To make the code useable for others outside of a research group, a good README should be included in the repository, which is a clear and comprehensive explanation of the concept behind the code, the choices made in developing it and a clear description of how to use and modify it. This is also where any permissions or restrictions on usage should be communicated, and any citation or author contact information. Data accompanying the code can also be pushed to the remote repository to ensure that when someone clones it, they receive everything they need to use the code.
One great thing about Git is that almost all operations are local – if you are unable to connect to the internet you can still work with version control in Git, including making commits, and then push the changes up to the remote repository later. This is one of many reasons why Git is the most popular VCS. The name refers to the tool used to manage changes to code, whereas Github is an online hosting service for Git repositories. With Git, versions are saved as snapshots of the repository at the time of a commit. In contrast, many other VCSs log changes to files.
There are many other nuances and features that are very useful for collaborative research coding, but these basic concepts are sufficient for getting up and running. It is also worth mentioning BitBucket too – many research groups use this platform instead of GitHub because repositories can be kept private without subscribing to a payment plan, whereas Github repositories are public unless paid for.
To publish code, a version of the entire repository should be made immutable and separate from the active repository, so that readers and reviewers can always see the precise code that was used to support a particular paper. This is achieved by minting a doi (digital object identifier) for a repository that exists in GitHub.
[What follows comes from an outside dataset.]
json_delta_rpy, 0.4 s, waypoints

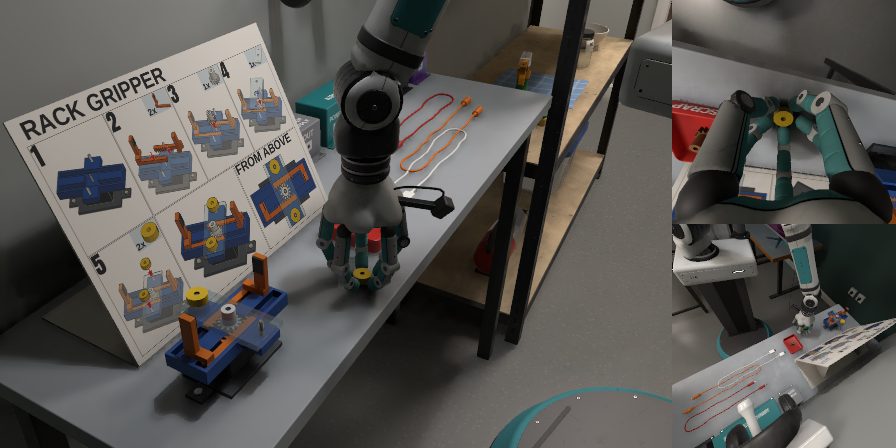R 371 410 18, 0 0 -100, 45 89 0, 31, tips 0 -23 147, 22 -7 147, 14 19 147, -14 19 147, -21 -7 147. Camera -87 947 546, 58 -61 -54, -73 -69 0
This requires exporting to a service such as Zenodo.
Zenodo will make a copy of the repository and mint a doi for it. This doi can then be provided to a journal and will always link to that snapshot of the repository. This means the users can continue to push changes and branch the original repository, safe in the knowledge the published version is safe and available. This is a great way to make research code transparent and permanent, and it means other users can access and use it, and the authors can forget about managing files for old papers on their machines and hard drives and providing their code and data over email ‘by request’. It also means the authors are not responsible for maintaining a repository indefinitely post-publication, as all the relevant code is safely stored at the doi, even if the repository is closed down.